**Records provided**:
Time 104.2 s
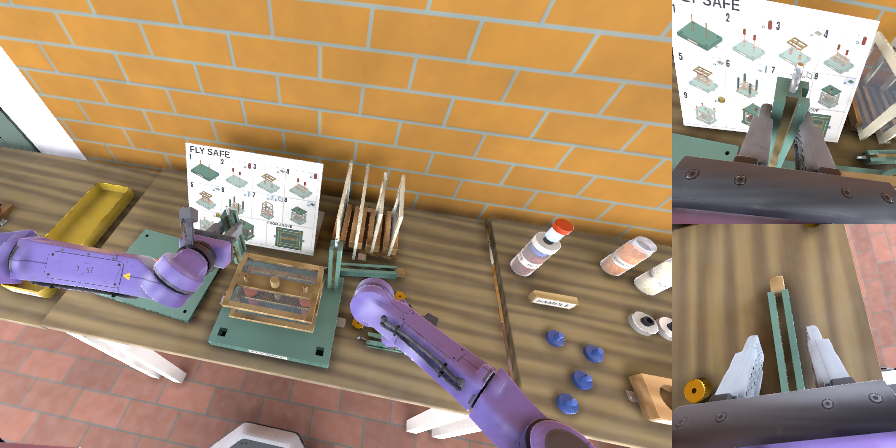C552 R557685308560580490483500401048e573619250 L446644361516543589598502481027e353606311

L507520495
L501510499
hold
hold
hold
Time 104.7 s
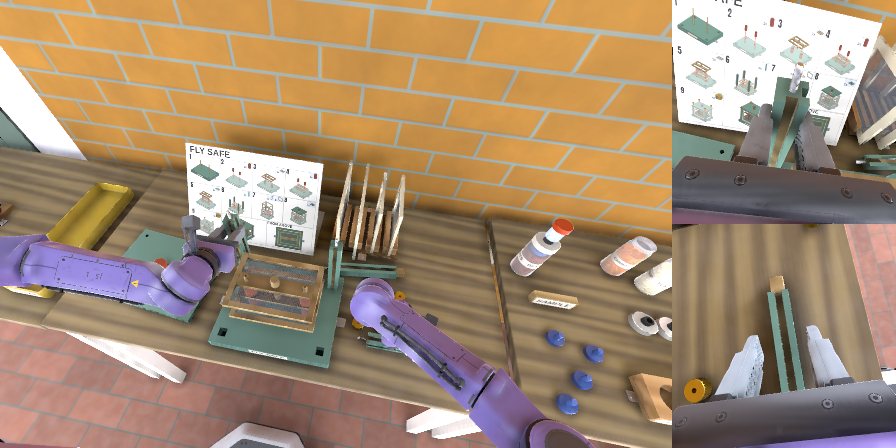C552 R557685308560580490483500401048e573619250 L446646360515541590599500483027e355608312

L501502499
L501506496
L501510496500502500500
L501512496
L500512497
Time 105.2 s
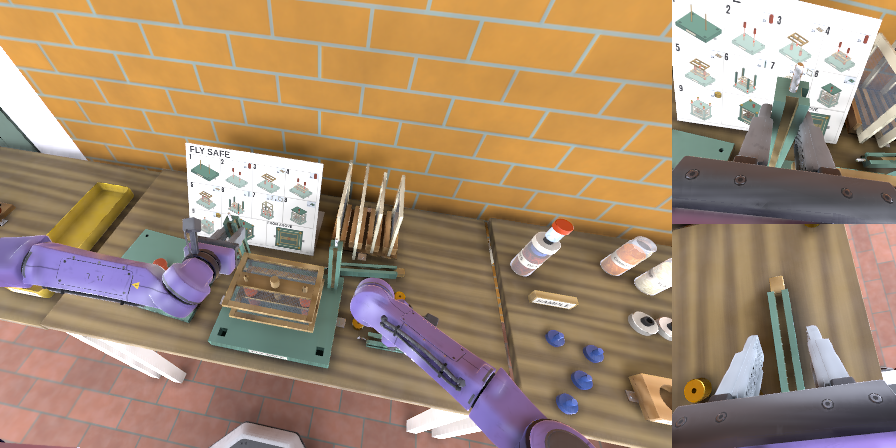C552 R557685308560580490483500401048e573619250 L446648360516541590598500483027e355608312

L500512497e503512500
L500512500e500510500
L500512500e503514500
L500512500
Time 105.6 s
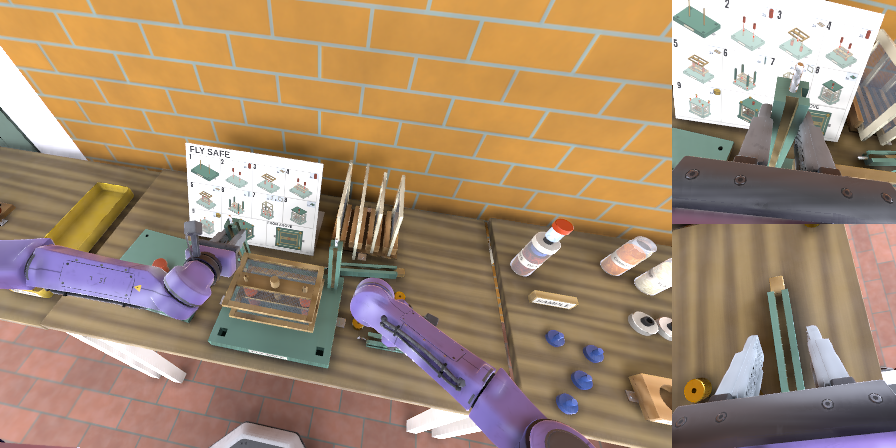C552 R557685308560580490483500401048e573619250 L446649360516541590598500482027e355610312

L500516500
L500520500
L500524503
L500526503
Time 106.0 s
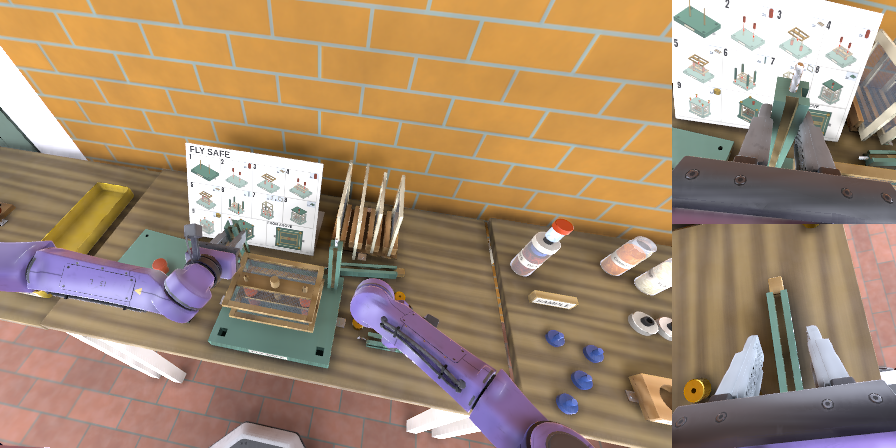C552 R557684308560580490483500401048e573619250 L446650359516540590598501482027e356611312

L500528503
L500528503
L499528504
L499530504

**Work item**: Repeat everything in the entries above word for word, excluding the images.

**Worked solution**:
Time 104.2 s
C552 R557685308560580490483500401048e573619250 L446644361516543589598502481027e353606311

L507520495
L501510499
hold
hold
hold
Time 104.7 s
C552 R557685308560580490483500401048e573619250 L446646360515541590599500483027e355608312

L501502499
L501506496
L501510496500502500500
L501512496
L500512497
Time 105.2 s
C552 R557685308560580490483500401048e573619250 L446648360516541590598500483027e355608312

L500512497e503512500
L500512500e500510500
L500512500e503514500
L500512500
Time 105.6 s
C552 R557685308560580490483500401048e573619250 L446649360516541590598500482027e355610312

L500516500
L500520500
L500524503
L500526503
Time 106.0 s
C552 R557684308560580490483500401048e573619250 L446650359516540590598501482027e356611312

L500528503
L500528503
L499528504
L499530504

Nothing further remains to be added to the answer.